By around 2018, he had written nine or so songs and started to ad lib stories in between. As he worked on the show, he performed versions of it at PortFringe theater festival. He’s also performed as a teaching artist for students at Leavitt Area High School and Tripp Middle School, both in Turner. The finished version of the show debuted in Turner in March of 2023.

“There’s such a range of emotion. You’re crying, but then you’re giggling with some songs,” said Iva Damon, a visual arts teacher at Leavitt Area High School, who invited Kaback to perform during the school district’s Arts Gala. “The show is perfect for connecting with younger generations because of the wide range of music genres, whether it’s a ballads or acoustic music or a rap.”

Kaback will also be performing the show next year in schools around Maine as part of Portland Ovations’ School-Time Performances Series. He’ll be the third Maine artist to perform in the series, following singer and storyteller Samuel James this year and storyteller and mime Antonio Rocha before that.

“I really love the fact that it’s a story from his own family, his grandfather. We don’t often get that sort of personal connection when we talk about the Holocaust,” said Liz Schildkret, director of school and family programs for Portland Ovations, a nonprofit arts presenter. “Because of the way Russell has written it, the show feels accessible to young people.”


Rocha, whom Kaback met through a neighbor, helped him polish the storytelling aspects of the show. At one point, when Kaback is telling the story as his grandfather, he turns the narration over to “my grandson,” and Kaback tells a little of his grandfather’s life story as himself. That was just one of many suggestions Rocha made to help with the drama of the performance.

Russell Kaback performing his show “25044” at Maine Studio Works during the PortFringe Festival in June of 2023. Photo by Nick Pierce

There were plenty of dramatic moments in Magier’s time in the camps, of course, and many are related by Kaback in his show. At one point, Magier is about to be whipped for stealing bread when a capo – a prisoner in charge of other prisoners – stops the whipping because he knew Magier’s father.
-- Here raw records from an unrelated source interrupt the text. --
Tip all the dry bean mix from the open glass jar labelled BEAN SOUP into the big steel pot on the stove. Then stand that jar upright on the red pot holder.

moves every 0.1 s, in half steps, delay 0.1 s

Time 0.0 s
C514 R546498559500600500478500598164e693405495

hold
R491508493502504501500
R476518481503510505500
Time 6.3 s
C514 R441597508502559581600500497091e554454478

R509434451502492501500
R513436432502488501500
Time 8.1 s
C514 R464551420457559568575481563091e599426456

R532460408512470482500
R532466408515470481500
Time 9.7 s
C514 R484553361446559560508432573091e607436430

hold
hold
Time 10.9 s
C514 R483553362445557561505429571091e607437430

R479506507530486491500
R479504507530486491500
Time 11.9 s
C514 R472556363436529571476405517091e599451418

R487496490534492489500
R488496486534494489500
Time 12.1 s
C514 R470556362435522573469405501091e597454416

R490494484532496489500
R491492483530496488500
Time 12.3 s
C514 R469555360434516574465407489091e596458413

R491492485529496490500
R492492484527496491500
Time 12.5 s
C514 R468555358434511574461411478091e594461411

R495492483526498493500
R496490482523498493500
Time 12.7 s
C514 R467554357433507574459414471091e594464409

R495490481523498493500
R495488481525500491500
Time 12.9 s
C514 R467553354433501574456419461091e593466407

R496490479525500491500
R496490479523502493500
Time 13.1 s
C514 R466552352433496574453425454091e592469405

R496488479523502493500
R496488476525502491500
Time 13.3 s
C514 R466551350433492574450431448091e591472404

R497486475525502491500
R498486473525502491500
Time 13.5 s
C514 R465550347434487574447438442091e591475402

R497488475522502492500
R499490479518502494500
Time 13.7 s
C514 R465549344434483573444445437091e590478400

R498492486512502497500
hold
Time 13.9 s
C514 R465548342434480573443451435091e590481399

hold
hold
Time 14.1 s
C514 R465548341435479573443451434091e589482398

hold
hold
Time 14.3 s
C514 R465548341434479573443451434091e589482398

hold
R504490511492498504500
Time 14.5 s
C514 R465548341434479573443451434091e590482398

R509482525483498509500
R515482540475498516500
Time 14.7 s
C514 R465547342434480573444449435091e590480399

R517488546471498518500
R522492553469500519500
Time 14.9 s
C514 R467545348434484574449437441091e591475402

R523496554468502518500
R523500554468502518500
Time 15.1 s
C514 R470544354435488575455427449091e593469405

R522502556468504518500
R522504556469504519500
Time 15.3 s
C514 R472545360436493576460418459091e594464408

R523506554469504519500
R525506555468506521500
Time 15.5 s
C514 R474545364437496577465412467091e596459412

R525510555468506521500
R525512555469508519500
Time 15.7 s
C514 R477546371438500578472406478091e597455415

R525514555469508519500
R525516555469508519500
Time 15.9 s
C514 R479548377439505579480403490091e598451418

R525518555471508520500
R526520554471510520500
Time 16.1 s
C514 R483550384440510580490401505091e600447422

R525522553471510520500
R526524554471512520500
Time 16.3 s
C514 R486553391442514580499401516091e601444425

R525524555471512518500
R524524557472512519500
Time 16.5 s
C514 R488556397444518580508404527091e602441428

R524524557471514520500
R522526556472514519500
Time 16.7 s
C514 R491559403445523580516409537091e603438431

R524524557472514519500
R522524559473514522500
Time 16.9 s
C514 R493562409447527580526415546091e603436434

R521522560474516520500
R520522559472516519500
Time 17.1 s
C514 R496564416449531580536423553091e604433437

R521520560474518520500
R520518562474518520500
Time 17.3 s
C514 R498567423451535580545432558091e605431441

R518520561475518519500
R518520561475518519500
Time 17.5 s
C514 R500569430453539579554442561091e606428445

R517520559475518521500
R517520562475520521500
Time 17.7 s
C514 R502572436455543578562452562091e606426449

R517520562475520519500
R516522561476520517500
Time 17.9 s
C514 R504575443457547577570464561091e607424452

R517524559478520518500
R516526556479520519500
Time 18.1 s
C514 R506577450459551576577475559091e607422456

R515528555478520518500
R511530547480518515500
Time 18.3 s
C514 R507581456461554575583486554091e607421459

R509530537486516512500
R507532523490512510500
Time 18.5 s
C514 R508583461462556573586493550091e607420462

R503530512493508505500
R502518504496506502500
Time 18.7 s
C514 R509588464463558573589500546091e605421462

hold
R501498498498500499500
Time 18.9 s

Later, after he’s out of the camps, Magier meets and falls in love with the daughter of a man who had befriended him in one of the camps. That woman became his wife and Kaback’s grandmother.

Kaback said he wrote “25044” as a one-man, one-act show, so he could get it up and in front of audiences. He says he’d love the opportunity to make it something bigger at some point, with an orchestra or a soundtrack playing as he tells stories.

But the biggest thing for Kaback is that he’s telling his grandfather’s story, using his skill and trade as a musician to do something important.

“There’s a large element of me proving myself to him by doing this,” said Kaback.